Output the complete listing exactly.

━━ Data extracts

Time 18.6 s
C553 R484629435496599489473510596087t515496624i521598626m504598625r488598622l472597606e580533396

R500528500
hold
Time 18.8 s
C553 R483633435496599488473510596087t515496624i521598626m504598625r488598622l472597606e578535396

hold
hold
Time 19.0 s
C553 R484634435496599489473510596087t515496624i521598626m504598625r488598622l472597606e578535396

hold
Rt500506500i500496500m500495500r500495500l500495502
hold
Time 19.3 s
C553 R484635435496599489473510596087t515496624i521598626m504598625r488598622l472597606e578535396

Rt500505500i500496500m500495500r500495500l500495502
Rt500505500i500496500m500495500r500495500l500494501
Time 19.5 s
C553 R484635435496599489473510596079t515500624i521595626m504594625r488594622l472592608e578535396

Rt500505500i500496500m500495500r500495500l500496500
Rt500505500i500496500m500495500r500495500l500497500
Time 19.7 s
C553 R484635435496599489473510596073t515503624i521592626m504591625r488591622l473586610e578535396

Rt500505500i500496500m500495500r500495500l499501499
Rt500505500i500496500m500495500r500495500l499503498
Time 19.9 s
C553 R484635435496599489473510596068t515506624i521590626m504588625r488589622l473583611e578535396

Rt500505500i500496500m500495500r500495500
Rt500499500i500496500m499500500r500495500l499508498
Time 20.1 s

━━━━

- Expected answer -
Time 18.6 s
C553 R484629435496599489473510596087t515496624i521598626m504598625r488598622l472597606e580533396

R500528500
hold
Time 18.8 s
C553 R483633435496599488473510596087t515496624i521598626m504598625r488598622l472597606e578535396

hold
hold
Time 19.0 s
C553 R484634435496599489473510596087t515496624i521598626m504598625r488598622l472597606e578535396

hold
Rt500506500i500496500m500495500r500495500l500495502
hold
Time 19.3 s
C553 R484635435496599489473510596087t515496624i521598626m504598625r488598622l472597606e578535396

Rt500505500i500496500m500495500r500495500l500495502
Rt500505500i500496500m500495500r500495500l500494501
Time 19.5 s
C553 R484635435496599489473510596079t515500624i521595626m504594625r488594622l472592608e578535396

Rt500505500i500496500m500495500r500495500l500496500
Rt500505500i500496500m500495500r500495500l500497500
Time 19.7 s
C553 R484635435496599489473510596073t515503624i521592626m504591625r488591622l473586610e578535396

Rt500505500i500496500m500495500r500495500l499501499
Rt500505500i500496500m500495500r500495500l499503498
Time 19.9 s
C553 R484635435496599489473510596068t515506624i521590626m504588625r488589622l473583611e578535396

Rt500505500i500496500m500495500r500495500
Rt500499500i500496500m499500500r500495500l499508498
Time 20.1 s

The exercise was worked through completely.